Regression #11470
closedPanic when using CBQ traffic shaping
0%
Description
A couple users have reported a panic when using CBQ traffic shaping. It may also require using CBQ on VLAN interfaces.
db:0:kdb.enter.default> bt Tracing pid 12 tid 100039 td 0xfffff800053bf000 kdb_enter() at kdb_enter+0x37/frame 0xfffffe000043e610 vpanic() at vpanic+0x197/frame 0xfffffe000043e660 panic() at panic+0x43/frame 0xfffffe000043e6c0 trap_fatal() at trap_fatal+0x391/frame 0xfffffe000043e720 trap_pfault() at trap_pfault+0x4f/frame 0xfffffe000043e770 trap() at trap+0x286/frame 0xfffffe000043e880 calltrap() at calltrap+0x8/frame 0xfffffe000043e880 --- trap 0xc, rip = 0xffffffff80ec014e, rsp = 0xfffffe000043e950, rbp = 0xfffffe000043e980 --- ether_8021q_frame() at ether_8021q_frame+0x2e/frame 0xfffffe000043e980 vlan_transmit() at vlan_transmit+0xc8/frame 0xfffffe000043e9f0 vlan_altq_start() at vlan_altq_start+0xb4/frame 0xfffffe000043ea20 cbqrestart() at cbqrestart+0x64/frame 0xfffffe000043ea50 rmc_restart() at rmc_restart+0x6f/frame 0xfffffe000043ea80 softclock_call_cc() at softclock_call_cc+0x141/frame 0xfffffe000043eb30 softclock() at softclock+0x79/frame 0xfffffe000043eb50 ithread_loop() at ithread_loop+0x23c/frame 0xfffffe000043ebb0 fork_exit() at fork_exit+0x7e/frame 0xfffffe000043ebf0 fork_trampoline() at fork_trampoline+0xe/frame 0xfffffe000043ebf0
Attached is a textdump archive from a separate user with the same backtrace.
Files
Updated by Jim Pingle over 3 years ago
That doesn't look like the same issue, the backtrace is a quite a bit different despite both mentioning CBQ. They could be related, but they aren't close enough that I'd call them the same yet.

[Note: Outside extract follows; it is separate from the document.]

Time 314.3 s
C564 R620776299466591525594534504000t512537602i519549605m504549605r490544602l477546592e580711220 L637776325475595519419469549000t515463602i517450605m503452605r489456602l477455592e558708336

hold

Updated by Jim Pingle over 3 years ago
- Plus Target Version set to 21.05
Would be nice to fix soon if we can, but not a blocker at the moment.
Updated by Jim Pingle over 3 years ago
- Plus Target Version changed from 21.05 to 21.09
Updated by Steve Wheeler over 3 years ago
If anyone can provide steps to replicate this please do so. It's 'just working' for me locally.
Updated by Reymond Rivera over 3 years ago
- File textdump.tar.0 textdump.tar.0 added
- File info.0 info.0 added
I believe I am hitting the same issue. I have included dump files that was generated.
I have enabled CBQ on 7 interface on my pfsense. Prior using CBQ I was using using PRIQ and no issue was encounter. I open forum discussion stephenw10 suggested to remove the last interface that I added in CBQ which I did and the issue stopped. Pfsense is running straight for 5 days now without it crashing.
Updated by Kristof Provost about 3 years ago
- Status changed from New to Feedback
I've not been able to reproduce this yet. I'd expect it to happen around the borrowing code of CBQ, where it starts or stops borrowing and handles a delayed packet. I'm not entirely clear on when the relevant code gets called (hence the inability to reproduce it so far), but the panic itself looks to be pretty obvious.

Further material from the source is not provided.